The athletic highlights of 2003 included women’s golf making its first NCAA appearance, a WSU swimmer competing in the NCAA championship, rowing making its first team NCAA appearance, and Whitney Evans winning NCAA, NCAA regional, and PAC-10 high jump titles.
The WSU football team had a successful year in 2003. It began with the 2002-03 football team (named PAC-10 Conference co-champions) playing in the Rose Bowl on January 1, 2003. The Cougs lost to Oklahoma 14-34. For the 2003 season, former assistant Bill Doba became the Cougars’ new head coach, succeeding Mike Price. The Doba-led team played in the 2003 Holiday Bowl football game on Dec. 30, 2003. The Cougars beat Texas 28-20. The 2003 season marked WSU football’s third straight 10-win season. The Cougs were the first Pac-10 team to achieve this feat in 70 years.
On the final day of 2001, the WSU Cougar football team beat Purdue 33-27 in the Sun Bowl in El Paso, Texas. The Cougs finished the season with a 10-3 record and ranked 10th in two polls.
Cougar women’s volleyball received an NCAA Championship tournament at-large berth for the ninth time, all in a twelve year stretch, hosting the first and second rounds of play.
Volleyball coach Cindy Fredrick concluded her seventh season at WSU by being named PAC-10 Conference Coach of the Year, and was named AVCA District VIII Coach of the Year as well. The team finished 22-7 overall and third in the Pac-10, led by All-American Sara Silvernail.
Jack Friel, coach of the Cougar men’s basketball team from 1928-1958 and holder of the school’s record for 495 victories, died at 97. Friel led the Cougs to the 1941 NSAA championship game and was later the first commissioner of the Big Sky Conference.
Coach Lisa Gozley and the WSU women’s soccer team made their first NCAA Tournament appearance. The Cougs were ranked 19th by “Soccer America,” the oldest magazine devoted to American soccer.
The WSU women’s junior varsity crew team captured the crown at the National Collegiate Rowing Championship Regatta on Lake Harsha in Ohio. It was the first title for the five-year-old rowing program.
The WSU men’s basketball team received an invitation to play in the NCAA Championship Tournament. They lost in the first round to Boston College, 64-67.

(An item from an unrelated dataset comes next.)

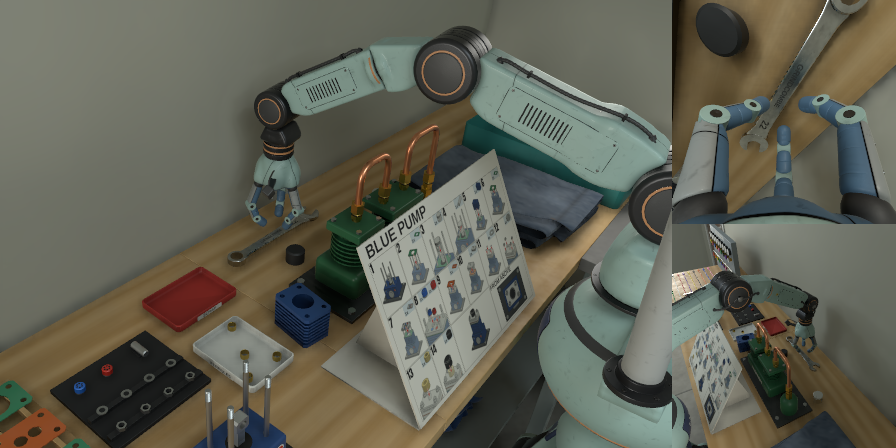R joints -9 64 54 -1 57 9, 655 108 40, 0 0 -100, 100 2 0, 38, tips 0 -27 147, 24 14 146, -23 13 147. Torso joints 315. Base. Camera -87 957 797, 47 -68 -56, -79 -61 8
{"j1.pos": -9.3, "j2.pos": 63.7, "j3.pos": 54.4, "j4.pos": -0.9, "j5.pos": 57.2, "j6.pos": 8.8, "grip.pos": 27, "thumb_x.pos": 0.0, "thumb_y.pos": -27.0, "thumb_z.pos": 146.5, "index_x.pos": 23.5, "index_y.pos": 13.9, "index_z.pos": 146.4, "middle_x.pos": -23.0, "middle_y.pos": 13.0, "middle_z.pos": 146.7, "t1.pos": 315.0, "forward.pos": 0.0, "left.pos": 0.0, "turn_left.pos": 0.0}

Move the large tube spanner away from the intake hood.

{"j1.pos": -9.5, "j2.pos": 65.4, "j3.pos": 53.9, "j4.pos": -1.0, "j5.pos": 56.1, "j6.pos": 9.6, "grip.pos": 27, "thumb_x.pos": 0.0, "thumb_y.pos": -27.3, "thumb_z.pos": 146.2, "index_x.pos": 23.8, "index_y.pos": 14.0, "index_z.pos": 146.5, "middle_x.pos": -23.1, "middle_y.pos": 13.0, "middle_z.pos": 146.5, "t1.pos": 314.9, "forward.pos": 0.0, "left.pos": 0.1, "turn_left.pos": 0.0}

The WSU women’s volleyball team won the National Invitational Volleyball Championship (volleyball’s equivalent of basketball’s NIT) by beating Bowling Green University in three straight sets. The team did not lose a single game throughout the tournament.
Josephat Kapkory claimed the 3,000-meter title at the NCAA Indoor Track and Field Championship in Indianapolis, Indiana. In 1994, Kapkory captured the 10,000-meter title at the NCAA Cross Country Championships.
The WSU men’s basketball team received its first invite to the National Invitational Tournament. The Cougs lost in the second round to University of New Mexico.